The appropriate social welfare function for practical application is a contested question. Experts debate the role that citizens’ views should play, and the practical application of the framework. But the theoretical underpinnings are well-developed, and work is in progress to determine the UK public’s preferences. The move from theory to practical application could prove an exciting development in the future.
Standard approaches such as the VSL, VOLY and QALY metrics focus on the total sum of benefits, but do not take account of the distribution of safety improvements. This is especially problematic in the context of the Covid-19 pandemic because of the clear distributional differences both in the burden of disease and mortality risk, and in the costs of mitigation.

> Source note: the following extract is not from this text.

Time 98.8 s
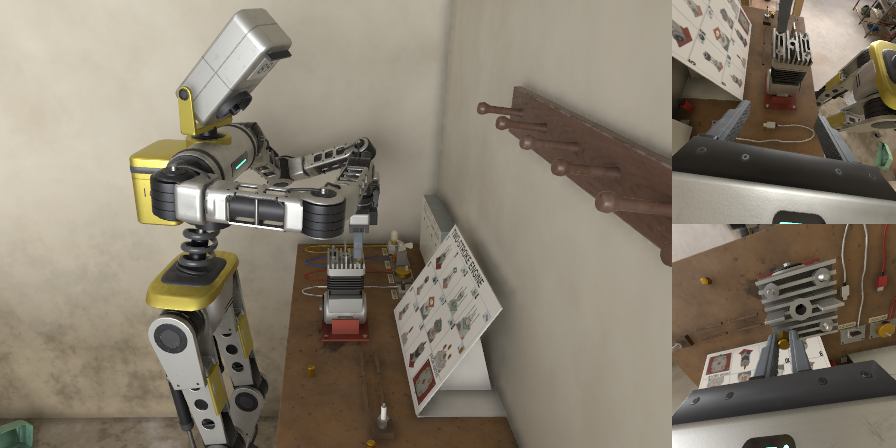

Growing evidence from economics and related fields demonstrates that people are altruistic towards others, and hold preferences for equitable as well as efficient provision of safety. Yet forgoing the standard approach of cost-benefit analysis means accepting that in the pursuit of fairness, fewer lives may be saved. This is a tough balance to strike, and another difficult trade-off for society to make.
Where can I find out more?
- A scoping study on the valuation of risks to life and health: the monetary value of a life year (VOLY): Susan Chilton and colleagues explain how the technology exists now to generate a theoretically robust, evidence-based and updated valuation of risk to human life and health. They conclude that applying such values would lead to better and more informed policy decisions and would have major implications not only for efficiency of government spending but also for equity in population wellbeing.
- Principles for allocation of scarce medical interventions: In a study written for The Lancet in 2009, Govind Persad, Alan Wertheimer and Ezekiel Emanuel consider different rules that could guide decisions about how to allocate scarce medical resources such as organs and vaccines. They conclude that no simple allocation principle is sufficient to account for the complex moral considerations, and instead propose ‘multiprinciple allocation systems’, evaluating three existing systems and proposing a new one.
- The moral machine: Recent scientific studies in machine ethics have raised awareness about the how humans perceive machine intelligence making autonomous choices involving human life and limb, both in the media and public discourse. This website aims to take the discussion further, by providing a platform for: 1) building a crowd-sourced picture of human opinion on how machines should make decisions when faced with moral dilemmas; and 2) crowd-sourcing assembly and discussion of potential scenarios of moral consequence.